The most niggling issue? Acceleration. There I was, chasing my supermoto-riding buddies on our favorite swatch of bouncing, twisting coast-road tarmac, and I found that, for once, I had the confidence to carry similar corner speed, but curses! Forty hp schlepping 550 lbs of avant-garde metal is fine for inner-city dominance, but doesn’t let you exploit the insane corner speeds this thing can generate. You stay ahead of the Homo Supermotus drifting both ends through the turn behind you, but he blasts past you on the exit, even with the MP3’s efficient, well-tuned CVT shuddering to keep the big thumper at its torque peak.

2009 Piaggio MP3 500 Scooter Review
The MP3 may lack some acceleration out of corners but it has plenty of power to make some smoke.
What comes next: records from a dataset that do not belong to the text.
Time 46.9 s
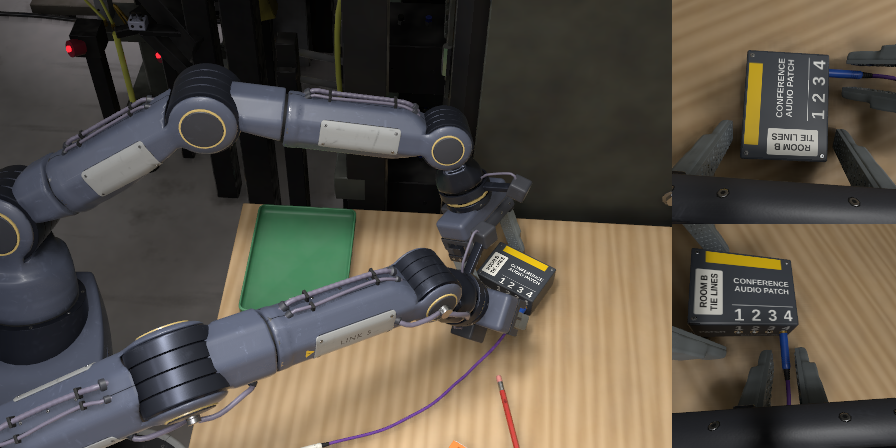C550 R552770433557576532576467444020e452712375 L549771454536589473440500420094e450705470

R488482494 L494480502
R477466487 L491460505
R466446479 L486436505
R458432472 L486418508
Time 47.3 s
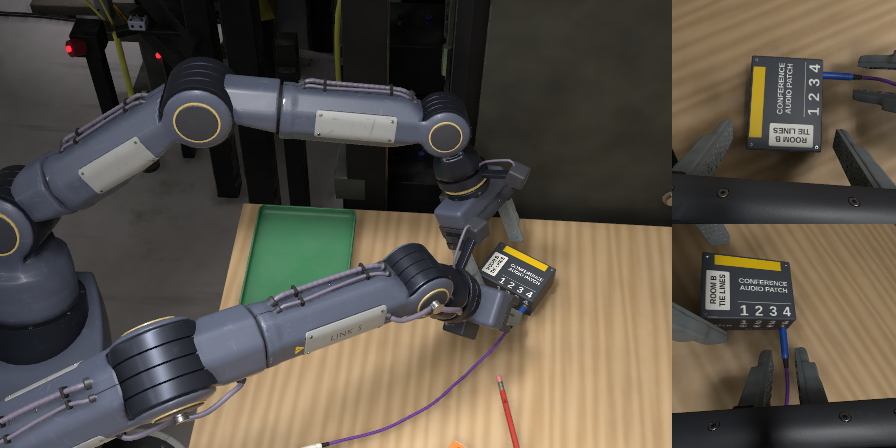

Maybe I’m missing the point. Piaggio has a clear agenda: make motorcycles and scooters as safe, fun and easy to ride as possible so they’ll appeal to motorcyclists and non-motorcyclists alike. Some folks call this idiot-proofing, and I may be one of them. We all know the consequences of making an activity safe for idiots: idiots start to do it. Our sport has been safe from the long-term occupancy of morons for the last century: a moron on a motorcycle is a perfect self-correcting situation. But imagine a vehicle like the MP3 with the 80 hp, 839cc V-Twin from the Mana, electronic traction control, ABS and maybe an extra back wheel, too. It would help a ham-fisted, talentless buffoon with very little skill or experience ride at elevated speeds, humiliating talented, experienced riders on conventional motorcycles. Luckily, although the MP3 chassis adds a vast amount of safety and confidence to the riding experience, it’s not really idiot proof. It takes time and some skill to ride, as it’s not exactly like riding a regular scooter. You can still screw up if you don’t heed the dozens of warnings in the MP3’s 172-page manual, so be properly trained, experienced and equipped before you get on one of these.

The MP3 500 isn’t a magic carpet or a three-wheeled Shriner microcar that rides itself. You still have to be comfortable balancing, braking and riding a big, heavy scooter. But it is a fun, economical and practical commuting/weekend fun machine. And while at $8890 it’s just about the most expensive scooter you can buy, it’s still cheaper than a good breast augmentation, and probably a healthier way to attract attention.